— Помни, по последним метрам родной земли дано ходить не каждому. Тебе — дано. Иди!
И Олейников нерешительно сделал шаг, другой, третий. От розетки по-прежнему шел хриплый, густой сигнал вызова с заставы. Он притягивал к себе, властно звал, и невозможно было ему не подчиниться.
ВОСЕМЬ МИНУТ ТРЕВОГИ
Повесть
В сумерках на сопредельной территории, далеко за линией границы, протарахтел мотоцикл. В полном затишье низкий и редкий звук работающего мотора, переваливая через многочисленные ложки́ и распадки, постепенно искажался и на расстоянии уже напоминал безобидное пение цикады.
— Похоже, БМВ, — высказал предположение старший наряда, первым уловивший посторонний шум. — Километра два от нас, не меньше. — Слегка хрипловатый голос младшего сержанта не выражал ни озабоченности, ни тревоги.
Первогодок Паршиков, до этого обозревавший в бинокль свой сектор участка границы, тоже насторожил ухо, какое-то время напряженно вслушивался. Потом сказал не очень уверенно — чтобы ненароком не обидеть младшего сержанта:
— А мне кажется, «хорьх».
Гвоздев улыбнулся: понравилась самостоятельность суждения напарника. Знающе пояснил:
— «Хорьх» — машина спортивная, у нее «голос», как у циркулярки, резаный, высокий. А БМВ — что ломовая лошадь. Ему прыть ни к чему, ему нужна мощь, сила. У моего дяди когда-то был такой, с коляской. Трофейный. Он на нем сена чуть не по десять центнеров привозил.

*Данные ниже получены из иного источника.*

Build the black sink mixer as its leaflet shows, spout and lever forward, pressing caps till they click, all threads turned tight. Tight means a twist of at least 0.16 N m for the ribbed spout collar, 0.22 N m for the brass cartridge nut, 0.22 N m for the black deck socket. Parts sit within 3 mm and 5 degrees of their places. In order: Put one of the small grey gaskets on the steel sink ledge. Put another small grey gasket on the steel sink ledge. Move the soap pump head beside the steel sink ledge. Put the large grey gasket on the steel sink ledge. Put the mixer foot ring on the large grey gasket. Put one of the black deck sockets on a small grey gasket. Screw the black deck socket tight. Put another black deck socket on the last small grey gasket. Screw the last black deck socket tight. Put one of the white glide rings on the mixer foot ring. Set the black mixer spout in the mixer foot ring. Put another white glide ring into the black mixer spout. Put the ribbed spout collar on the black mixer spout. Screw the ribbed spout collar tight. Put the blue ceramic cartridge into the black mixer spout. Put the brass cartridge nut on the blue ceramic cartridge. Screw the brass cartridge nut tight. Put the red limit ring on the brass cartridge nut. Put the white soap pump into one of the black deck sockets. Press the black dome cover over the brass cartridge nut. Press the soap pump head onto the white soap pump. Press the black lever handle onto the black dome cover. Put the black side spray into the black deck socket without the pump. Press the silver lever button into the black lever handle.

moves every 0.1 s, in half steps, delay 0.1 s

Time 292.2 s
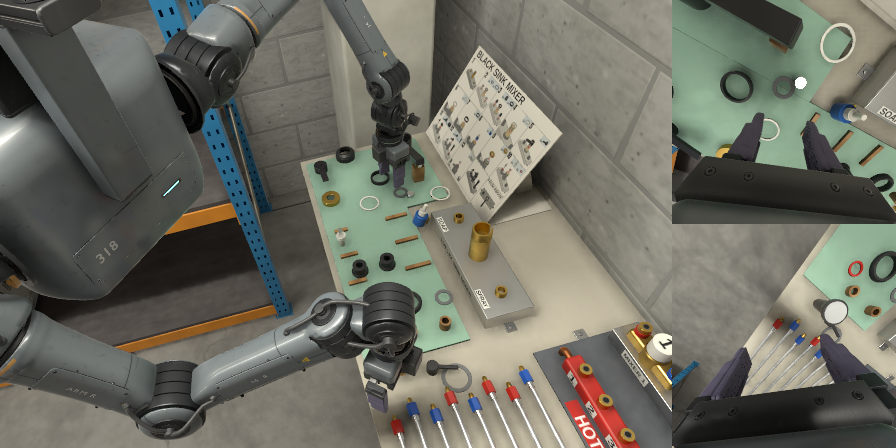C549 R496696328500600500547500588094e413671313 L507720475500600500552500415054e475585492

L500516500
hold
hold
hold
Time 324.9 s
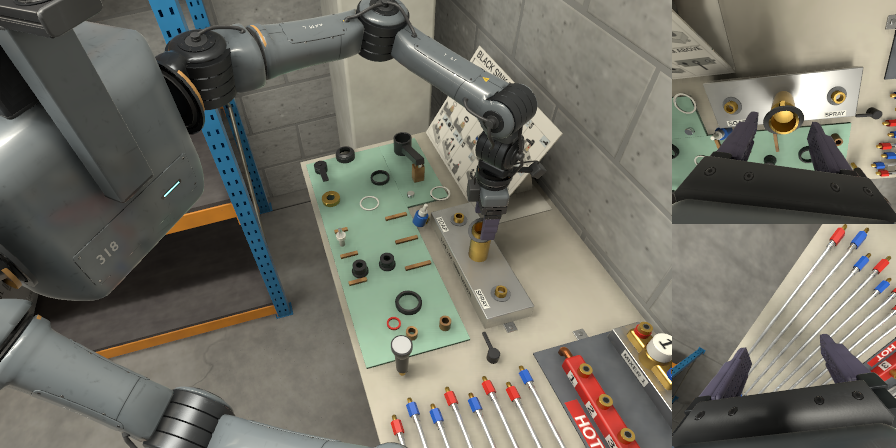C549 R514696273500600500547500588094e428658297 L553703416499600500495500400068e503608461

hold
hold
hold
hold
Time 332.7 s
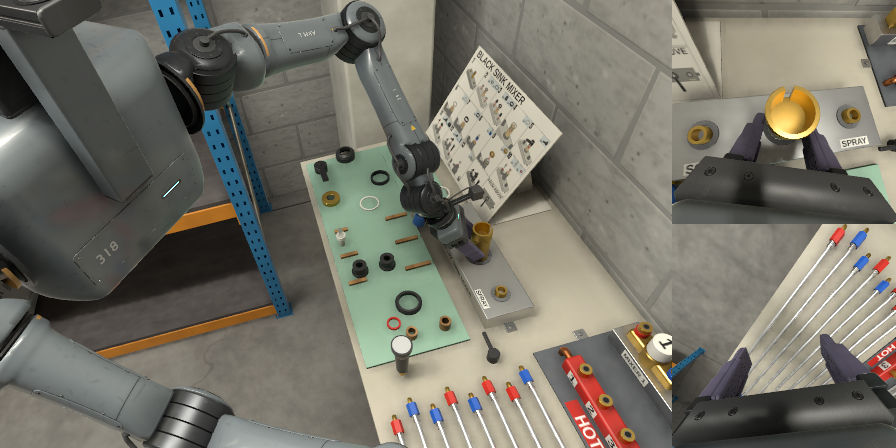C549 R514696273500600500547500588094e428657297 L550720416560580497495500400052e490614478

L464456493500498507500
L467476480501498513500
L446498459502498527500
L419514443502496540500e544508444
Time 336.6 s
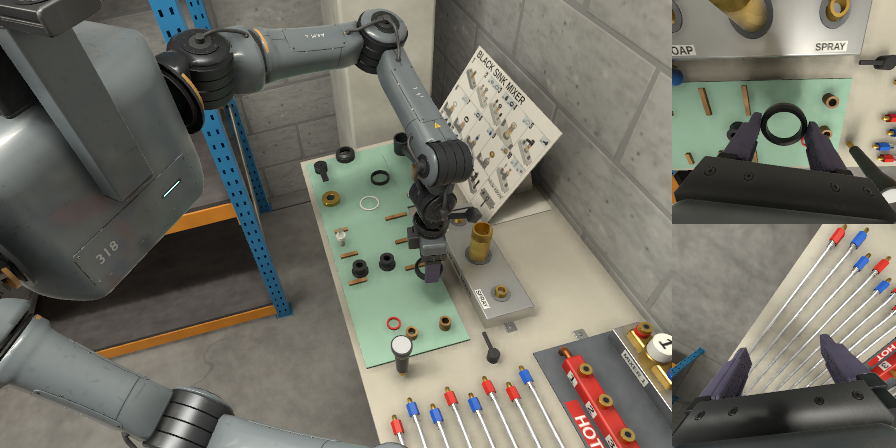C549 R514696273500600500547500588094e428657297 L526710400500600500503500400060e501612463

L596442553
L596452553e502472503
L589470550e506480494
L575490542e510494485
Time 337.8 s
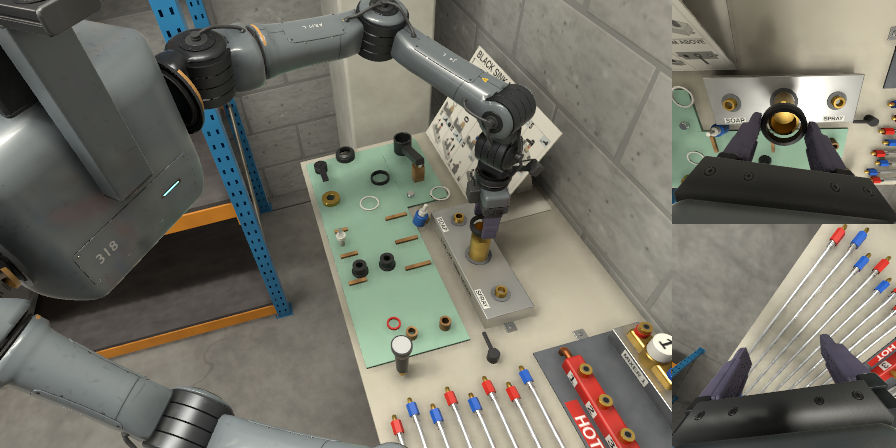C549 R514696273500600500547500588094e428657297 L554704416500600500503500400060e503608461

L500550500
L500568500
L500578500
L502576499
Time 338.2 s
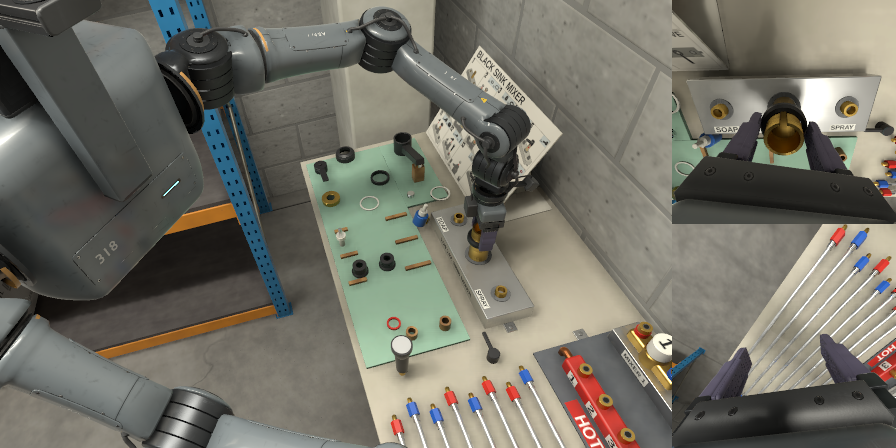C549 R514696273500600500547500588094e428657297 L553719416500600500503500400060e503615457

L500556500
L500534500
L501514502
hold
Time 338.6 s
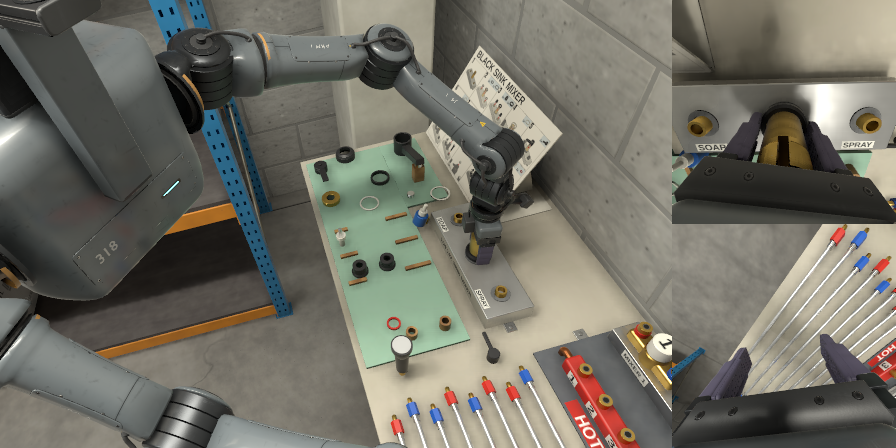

Горожанин Паршиков не знал, много это или мало — десять центнеров сена и можно ли перевезти столько на мотоцикле с коляской, поэтому неопределенно гмыкнул:
— Угу-у…
Помолчали.
Далекий цикадный звук длился еще секунд десять, потом разом иссяк, пропал. Установилась тишина.
На закрытое редколесьем вечернее солнце уже можно было смотреть не щурясь, но широкий малиновый полог в том месте, куда закатывалось светило, все тускнел и тускнел, будто оставленный без заботы костерок, и вскоре вовсе угас. Почти мгновенно стало темно.

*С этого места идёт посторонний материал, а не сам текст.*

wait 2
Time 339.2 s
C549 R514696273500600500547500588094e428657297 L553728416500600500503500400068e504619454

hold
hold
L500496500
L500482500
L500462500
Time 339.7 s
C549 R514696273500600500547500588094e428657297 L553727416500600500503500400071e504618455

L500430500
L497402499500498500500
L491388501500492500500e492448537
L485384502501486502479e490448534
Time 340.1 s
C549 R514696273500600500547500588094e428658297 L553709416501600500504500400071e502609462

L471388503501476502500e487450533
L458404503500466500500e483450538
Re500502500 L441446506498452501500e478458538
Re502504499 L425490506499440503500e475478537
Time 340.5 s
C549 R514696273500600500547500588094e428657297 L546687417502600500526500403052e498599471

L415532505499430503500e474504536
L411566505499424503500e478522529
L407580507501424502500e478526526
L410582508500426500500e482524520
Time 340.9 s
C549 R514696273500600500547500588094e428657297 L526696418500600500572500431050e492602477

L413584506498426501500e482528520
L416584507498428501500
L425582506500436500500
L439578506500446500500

От близкой болотины предвестником ночи донесся запах сыри. Жирный туманный клок, вспениваясь высокой гривой, потек к распадку, распространяясь вширь. Дневная живность затаивалась, устроившись на ночлег, а вместо нее давали о себе знать ночные обитатели. Вот где-то внизу недовольно фыркнул барсук — должно быть, учуял своего извечного соперника, енота. Запоздало, уже в темноте, с хорханьем протянули вальдшнепы, штук пять, пронеслись почти над наблюдательной вышкой и канули в безмолвно принявшей их чаще.
— Пора, — сверяясь с часами, сказал Гвоздев, и по этому сигналу Паршиков живо снял с шеи ремешок, уложил порядком надоевший бинокль в футляр из толстой скрипучей кожи. Больше на вышке им делать было нечего. Оставалось доложить дежурному по заставе об окончании службы, и можно трогаться в обратный путь.

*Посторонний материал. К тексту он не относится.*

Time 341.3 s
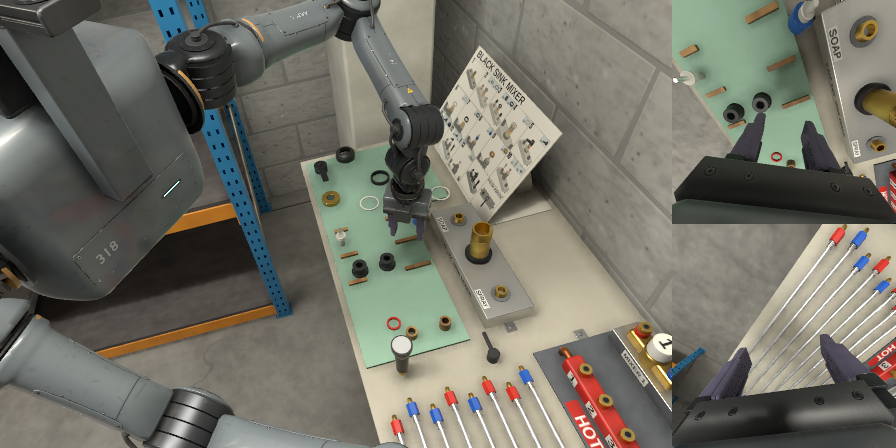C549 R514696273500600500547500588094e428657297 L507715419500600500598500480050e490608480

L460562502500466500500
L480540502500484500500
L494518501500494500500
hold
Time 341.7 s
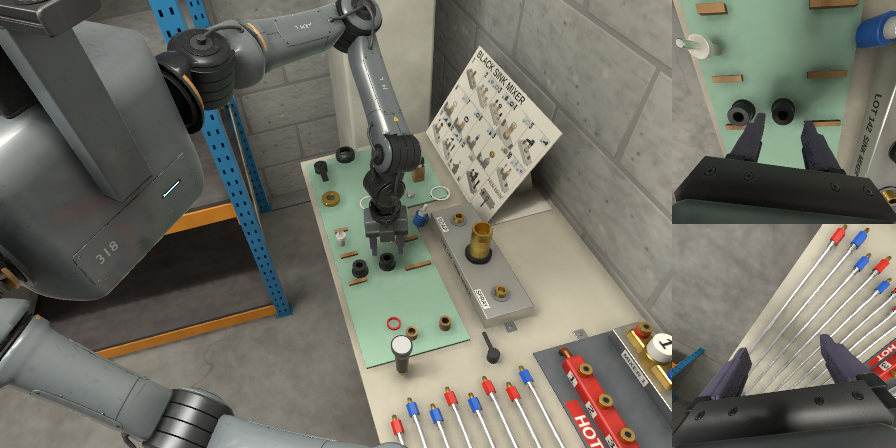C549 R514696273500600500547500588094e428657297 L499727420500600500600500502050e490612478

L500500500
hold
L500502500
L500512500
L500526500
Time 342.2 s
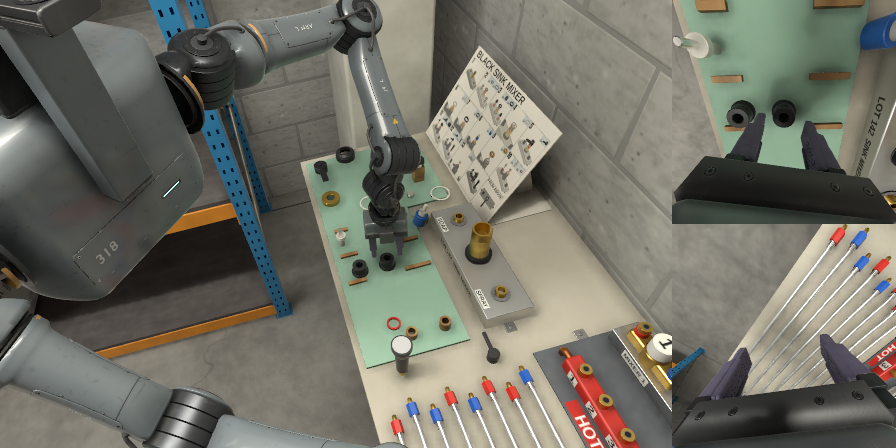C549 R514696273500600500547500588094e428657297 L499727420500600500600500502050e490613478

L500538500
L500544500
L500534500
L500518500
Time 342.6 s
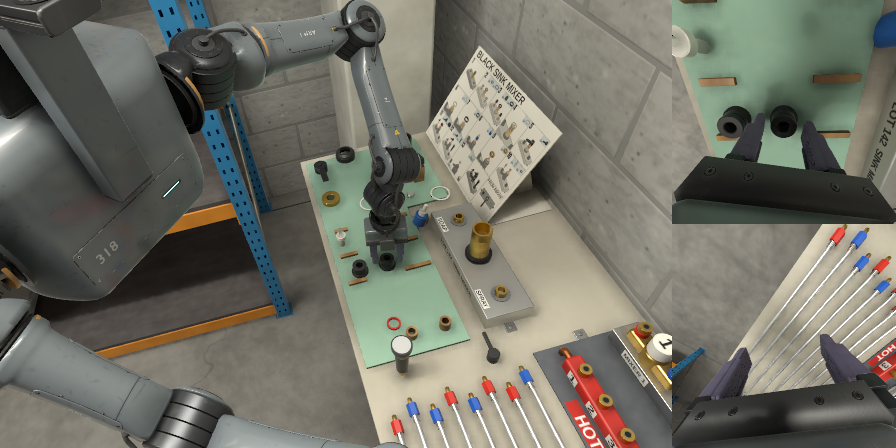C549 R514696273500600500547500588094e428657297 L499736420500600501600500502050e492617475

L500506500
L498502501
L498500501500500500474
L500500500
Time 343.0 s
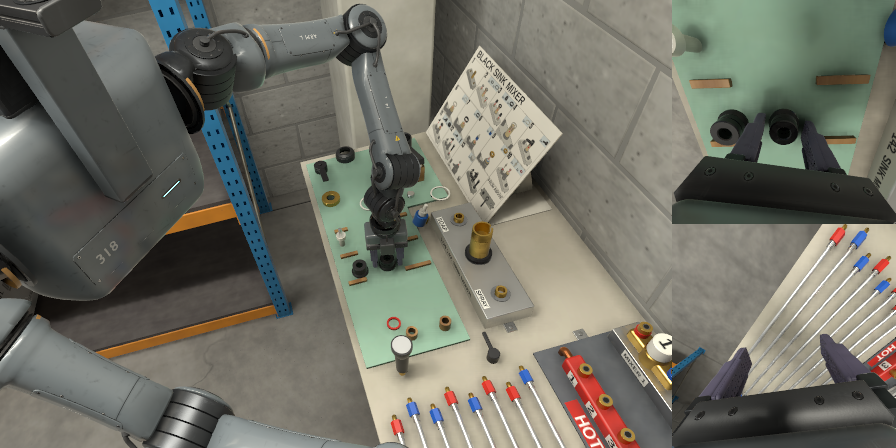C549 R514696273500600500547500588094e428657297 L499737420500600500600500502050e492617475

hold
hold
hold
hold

Пограничники спустились с вышки — Гвоздев первым, младший наряда, неловко цепляя оружием за металлические поручни, — следом.
Внизу заметнее, резче охватила прохлада. Но после многометровой высоты вышки, после болтанки на ветру ощущение земной тверди было приятным, шагалось легко. Задубевшие от долгого, почти неподвижного стояния мышцы ног вновь обретали упругость, наливаясь силой. Да и дорога к дому, тускло отсвечивая в ночи асфальтом, будто подтекала, стремилась навстречу сама, потому что, как ни говори, застава была им домом, возвращаться в который всегда милей, желанней, чем из него уходить.
Начальник заставы майор Боев принял доклад старшего наряда в канцелярии. Гвоздев скороговоркой, придерживая рукой ремень автомата, заученно отрапортовал:
— Товарищ майор, пограничный наряд в составе младшего сержанта Гвоздева и рядового Паршикова прибыл с охраны границы. За время несения службы признаков нарушения государственной границы не обнаружено.
Паршикову уже виделся, будто наяву, сытный ужин и долгий-долгий, до самого рассвета, сон. Однако Боев не торопился отпускать наряд. Каким-то чутьем угадывая недосказанность, проникая в недосягаемую, в общем-то, глубину памяти старшего наряда, начальник заставы хмуро спросил:
— Все?
Гвоздев помялся: краткий эпизод с неведомым мотоциклом на сопредельной стороне, который к тому же увидеть не удалось, казался ему несущественным, недостойным ни внимания, ни даже краткого доклада.